End of the World films have now become synonymous with the
Big Budget mania of Hollywood. The recent Brad Pitt film ‘World War Z‘ is perhaps a good example of this. Plenty of fighting, a good looking protagonist,and lots of money to spend on special effects. So I must confess a certain degree of scepticism before watching Tarkovksy’s ‘The Sacrifice’.  The brief synopsis on the DVD packet promised a similar template to the Apocalyptic films that I know and have never loved.  The premise was simple: World War III is approaching, and Alexander, a retired actor, will do anything and everything he can to regain peace.
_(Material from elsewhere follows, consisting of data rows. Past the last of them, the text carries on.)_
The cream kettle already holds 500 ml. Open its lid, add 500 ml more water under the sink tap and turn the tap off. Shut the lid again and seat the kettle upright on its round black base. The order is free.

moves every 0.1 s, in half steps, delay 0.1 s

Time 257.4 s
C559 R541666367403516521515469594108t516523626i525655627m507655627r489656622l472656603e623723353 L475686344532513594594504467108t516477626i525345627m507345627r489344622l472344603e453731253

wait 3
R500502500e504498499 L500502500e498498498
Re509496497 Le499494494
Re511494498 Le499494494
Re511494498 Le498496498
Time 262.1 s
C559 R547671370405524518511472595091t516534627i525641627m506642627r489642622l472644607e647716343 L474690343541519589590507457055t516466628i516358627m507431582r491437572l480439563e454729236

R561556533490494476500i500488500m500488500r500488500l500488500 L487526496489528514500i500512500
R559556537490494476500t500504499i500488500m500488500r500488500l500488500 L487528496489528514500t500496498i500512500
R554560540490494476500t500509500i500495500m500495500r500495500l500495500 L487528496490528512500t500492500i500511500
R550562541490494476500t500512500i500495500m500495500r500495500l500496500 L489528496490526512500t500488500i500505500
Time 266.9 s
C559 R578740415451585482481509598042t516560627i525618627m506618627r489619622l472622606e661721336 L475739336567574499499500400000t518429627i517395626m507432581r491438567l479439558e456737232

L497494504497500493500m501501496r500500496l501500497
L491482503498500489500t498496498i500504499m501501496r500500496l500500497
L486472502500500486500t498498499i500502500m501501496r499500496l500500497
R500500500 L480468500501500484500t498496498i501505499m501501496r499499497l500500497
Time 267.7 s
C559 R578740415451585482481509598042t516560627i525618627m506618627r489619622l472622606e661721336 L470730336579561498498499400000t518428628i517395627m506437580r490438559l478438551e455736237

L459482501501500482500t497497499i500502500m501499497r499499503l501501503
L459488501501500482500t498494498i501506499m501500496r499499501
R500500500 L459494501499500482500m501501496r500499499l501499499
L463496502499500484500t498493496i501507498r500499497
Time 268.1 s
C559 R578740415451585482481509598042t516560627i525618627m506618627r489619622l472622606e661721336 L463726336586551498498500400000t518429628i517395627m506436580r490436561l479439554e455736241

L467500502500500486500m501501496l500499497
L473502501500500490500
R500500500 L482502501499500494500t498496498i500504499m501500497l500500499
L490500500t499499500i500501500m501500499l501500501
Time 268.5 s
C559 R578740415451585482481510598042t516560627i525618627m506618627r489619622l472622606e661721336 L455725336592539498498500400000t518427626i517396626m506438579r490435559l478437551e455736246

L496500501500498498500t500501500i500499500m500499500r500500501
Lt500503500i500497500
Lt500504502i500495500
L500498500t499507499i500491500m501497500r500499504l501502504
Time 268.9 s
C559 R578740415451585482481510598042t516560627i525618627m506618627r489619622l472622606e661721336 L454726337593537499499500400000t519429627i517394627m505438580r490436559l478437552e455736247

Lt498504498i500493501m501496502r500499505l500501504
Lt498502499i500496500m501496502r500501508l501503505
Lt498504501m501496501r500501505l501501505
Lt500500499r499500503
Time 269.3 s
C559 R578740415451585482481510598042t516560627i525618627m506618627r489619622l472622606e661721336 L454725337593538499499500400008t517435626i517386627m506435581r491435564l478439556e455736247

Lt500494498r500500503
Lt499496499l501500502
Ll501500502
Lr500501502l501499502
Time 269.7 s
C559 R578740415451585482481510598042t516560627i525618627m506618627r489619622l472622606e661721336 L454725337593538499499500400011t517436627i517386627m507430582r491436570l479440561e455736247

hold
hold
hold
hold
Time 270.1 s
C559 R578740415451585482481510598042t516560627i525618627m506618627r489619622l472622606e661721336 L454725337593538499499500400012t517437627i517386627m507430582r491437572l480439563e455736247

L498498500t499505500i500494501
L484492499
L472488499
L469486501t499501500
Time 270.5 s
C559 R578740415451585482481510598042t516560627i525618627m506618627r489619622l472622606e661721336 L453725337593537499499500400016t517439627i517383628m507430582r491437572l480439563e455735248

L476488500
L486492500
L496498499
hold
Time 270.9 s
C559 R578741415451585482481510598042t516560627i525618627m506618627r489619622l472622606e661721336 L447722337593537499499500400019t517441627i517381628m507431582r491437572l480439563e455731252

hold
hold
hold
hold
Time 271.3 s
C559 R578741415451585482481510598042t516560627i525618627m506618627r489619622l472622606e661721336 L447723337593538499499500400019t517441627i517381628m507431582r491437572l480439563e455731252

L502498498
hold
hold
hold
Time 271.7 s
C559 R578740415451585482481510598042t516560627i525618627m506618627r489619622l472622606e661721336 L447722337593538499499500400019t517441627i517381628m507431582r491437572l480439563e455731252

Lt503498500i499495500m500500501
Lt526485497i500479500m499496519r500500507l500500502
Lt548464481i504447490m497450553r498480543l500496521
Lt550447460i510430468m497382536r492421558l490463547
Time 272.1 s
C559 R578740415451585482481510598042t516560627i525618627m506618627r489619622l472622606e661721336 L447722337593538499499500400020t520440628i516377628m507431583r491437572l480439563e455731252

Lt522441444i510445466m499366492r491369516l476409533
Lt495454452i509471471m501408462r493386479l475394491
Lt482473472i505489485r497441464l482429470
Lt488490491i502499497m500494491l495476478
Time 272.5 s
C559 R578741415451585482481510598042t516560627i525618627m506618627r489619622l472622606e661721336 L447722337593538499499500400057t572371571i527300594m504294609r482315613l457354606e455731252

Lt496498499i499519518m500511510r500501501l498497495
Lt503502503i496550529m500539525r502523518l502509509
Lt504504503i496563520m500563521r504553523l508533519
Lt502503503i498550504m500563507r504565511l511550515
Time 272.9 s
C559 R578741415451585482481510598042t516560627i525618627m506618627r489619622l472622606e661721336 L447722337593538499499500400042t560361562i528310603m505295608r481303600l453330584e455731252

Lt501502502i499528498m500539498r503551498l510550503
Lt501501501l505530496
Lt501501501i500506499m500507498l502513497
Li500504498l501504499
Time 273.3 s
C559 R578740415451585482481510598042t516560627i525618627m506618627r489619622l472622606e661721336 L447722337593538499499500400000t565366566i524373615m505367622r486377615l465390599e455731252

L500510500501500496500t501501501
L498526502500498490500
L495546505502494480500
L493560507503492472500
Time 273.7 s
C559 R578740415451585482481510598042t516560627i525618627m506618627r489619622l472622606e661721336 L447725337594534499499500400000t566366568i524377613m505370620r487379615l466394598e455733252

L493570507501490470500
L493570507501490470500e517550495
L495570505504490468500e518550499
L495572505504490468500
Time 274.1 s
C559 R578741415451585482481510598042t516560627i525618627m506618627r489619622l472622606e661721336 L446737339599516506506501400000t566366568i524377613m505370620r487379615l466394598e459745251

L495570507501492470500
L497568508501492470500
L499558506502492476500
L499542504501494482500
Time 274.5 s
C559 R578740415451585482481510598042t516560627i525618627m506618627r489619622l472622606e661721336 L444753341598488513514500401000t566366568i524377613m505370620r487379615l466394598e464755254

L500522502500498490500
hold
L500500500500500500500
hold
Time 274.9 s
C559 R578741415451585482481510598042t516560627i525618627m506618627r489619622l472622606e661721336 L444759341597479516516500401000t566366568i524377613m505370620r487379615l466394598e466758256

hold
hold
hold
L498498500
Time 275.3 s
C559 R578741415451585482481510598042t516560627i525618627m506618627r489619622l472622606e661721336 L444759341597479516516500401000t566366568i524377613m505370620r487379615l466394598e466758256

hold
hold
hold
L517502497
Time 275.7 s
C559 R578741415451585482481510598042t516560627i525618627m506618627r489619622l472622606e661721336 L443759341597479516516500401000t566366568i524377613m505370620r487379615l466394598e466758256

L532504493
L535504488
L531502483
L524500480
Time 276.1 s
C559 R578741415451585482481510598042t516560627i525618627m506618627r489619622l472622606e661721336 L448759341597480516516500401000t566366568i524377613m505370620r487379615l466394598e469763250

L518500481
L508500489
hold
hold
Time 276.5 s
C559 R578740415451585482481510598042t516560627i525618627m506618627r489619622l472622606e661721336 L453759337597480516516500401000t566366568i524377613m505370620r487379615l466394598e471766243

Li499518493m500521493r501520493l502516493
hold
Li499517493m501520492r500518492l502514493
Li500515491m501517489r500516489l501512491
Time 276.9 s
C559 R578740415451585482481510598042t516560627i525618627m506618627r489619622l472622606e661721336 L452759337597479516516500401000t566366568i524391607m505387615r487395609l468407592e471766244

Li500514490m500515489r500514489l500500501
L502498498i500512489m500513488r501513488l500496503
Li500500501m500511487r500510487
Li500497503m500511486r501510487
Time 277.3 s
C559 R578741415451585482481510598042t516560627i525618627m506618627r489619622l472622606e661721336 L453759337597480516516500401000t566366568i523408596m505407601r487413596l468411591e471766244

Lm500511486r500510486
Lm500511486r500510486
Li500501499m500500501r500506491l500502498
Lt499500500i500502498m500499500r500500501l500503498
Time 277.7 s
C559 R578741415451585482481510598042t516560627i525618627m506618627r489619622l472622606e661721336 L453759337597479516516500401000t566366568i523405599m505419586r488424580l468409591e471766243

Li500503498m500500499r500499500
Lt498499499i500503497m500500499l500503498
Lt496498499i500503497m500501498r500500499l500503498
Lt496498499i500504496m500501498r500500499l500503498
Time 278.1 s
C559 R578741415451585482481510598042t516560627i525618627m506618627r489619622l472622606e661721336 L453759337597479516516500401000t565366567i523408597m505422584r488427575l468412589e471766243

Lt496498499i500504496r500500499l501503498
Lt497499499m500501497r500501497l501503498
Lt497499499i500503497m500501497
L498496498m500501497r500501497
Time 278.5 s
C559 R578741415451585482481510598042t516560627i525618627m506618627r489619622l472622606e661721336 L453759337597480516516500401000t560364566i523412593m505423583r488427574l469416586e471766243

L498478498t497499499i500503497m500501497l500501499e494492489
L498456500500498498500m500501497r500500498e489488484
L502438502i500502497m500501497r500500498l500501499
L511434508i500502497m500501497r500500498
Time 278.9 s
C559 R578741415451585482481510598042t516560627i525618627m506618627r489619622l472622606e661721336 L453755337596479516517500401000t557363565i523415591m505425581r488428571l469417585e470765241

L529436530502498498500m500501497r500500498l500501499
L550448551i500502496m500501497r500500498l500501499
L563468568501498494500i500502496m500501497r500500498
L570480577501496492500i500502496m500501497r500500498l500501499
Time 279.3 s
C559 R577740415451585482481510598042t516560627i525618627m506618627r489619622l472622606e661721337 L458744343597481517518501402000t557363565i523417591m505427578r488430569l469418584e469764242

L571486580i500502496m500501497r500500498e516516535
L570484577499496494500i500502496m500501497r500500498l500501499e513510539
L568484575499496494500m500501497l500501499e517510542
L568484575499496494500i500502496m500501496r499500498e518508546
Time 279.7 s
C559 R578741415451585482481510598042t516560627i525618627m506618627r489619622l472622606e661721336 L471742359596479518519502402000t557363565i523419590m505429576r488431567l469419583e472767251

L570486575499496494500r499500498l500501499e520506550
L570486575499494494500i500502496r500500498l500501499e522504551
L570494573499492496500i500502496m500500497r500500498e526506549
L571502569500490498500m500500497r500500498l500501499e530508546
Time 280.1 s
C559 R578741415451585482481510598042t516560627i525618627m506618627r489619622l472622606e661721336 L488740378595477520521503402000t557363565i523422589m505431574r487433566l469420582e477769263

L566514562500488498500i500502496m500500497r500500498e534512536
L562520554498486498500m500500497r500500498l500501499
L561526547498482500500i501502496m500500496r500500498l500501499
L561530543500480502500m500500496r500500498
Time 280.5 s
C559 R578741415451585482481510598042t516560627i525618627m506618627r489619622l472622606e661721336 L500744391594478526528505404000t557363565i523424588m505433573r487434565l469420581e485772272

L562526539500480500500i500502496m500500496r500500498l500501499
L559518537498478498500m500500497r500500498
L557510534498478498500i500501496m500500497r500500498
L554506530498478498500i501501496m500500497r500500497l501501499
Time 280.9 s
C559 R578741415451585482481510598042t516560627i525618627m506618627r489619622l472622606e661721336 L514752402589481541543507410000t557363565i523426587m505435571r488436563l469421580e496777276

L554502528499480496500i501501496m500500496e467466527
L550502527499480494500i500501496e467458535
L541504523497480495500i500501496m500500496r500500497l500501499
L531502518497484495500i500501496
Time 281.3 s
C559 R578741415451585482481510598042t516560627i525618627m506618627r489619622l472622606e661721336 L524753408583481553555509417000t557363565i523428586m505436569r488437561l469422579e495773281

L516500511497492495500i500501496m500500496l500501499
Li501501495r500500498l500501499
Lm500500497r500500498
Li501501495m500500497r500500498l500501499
Now, in the film, War never actually breaks out. But it looms,
and when the threat is most apparent everything turns black and white. The boundaries between reality and perception are constantly blurred. It is crucially in Alexander’s dream that he finds the solution to ceasing the threat of nuclear warfare. We are never sure if his actions actually took place. But the moral necessity of his sacrifice remains.

Alexander promises that he will give up everything if the
war stops. And so when it does, he must bear the consequences of his promise. He sets fire to his house. As we watch the structure burn, so we see his sanity collapse, teetering on the edge of madness like the chairs he has arranged to construct the pyre.  Hysteria and silence run side by side in the film. In many ways Tarkovsky polarises gender, using long takes for the men who examine philosophy and semiotics, whilst the women are presented as irrational and wild. One is called a witch, another suffers from hysteria. Alexander’s mute child, known as ‘Little Man’, is unnervingly still. His only line is the final line of the whole film, an utterance of the opening of St John’s Gospel – “In the beginning was the word”. Language is questioned throughout the film in his continual silence but in that line we have hope that the world does have the possibility of another beginning.

Through the material purge of Alexander we can hope for a new simplicity. The world will not be transformed into a black and white one of war, but one where Alexander’s Japanese tree will finally blossom.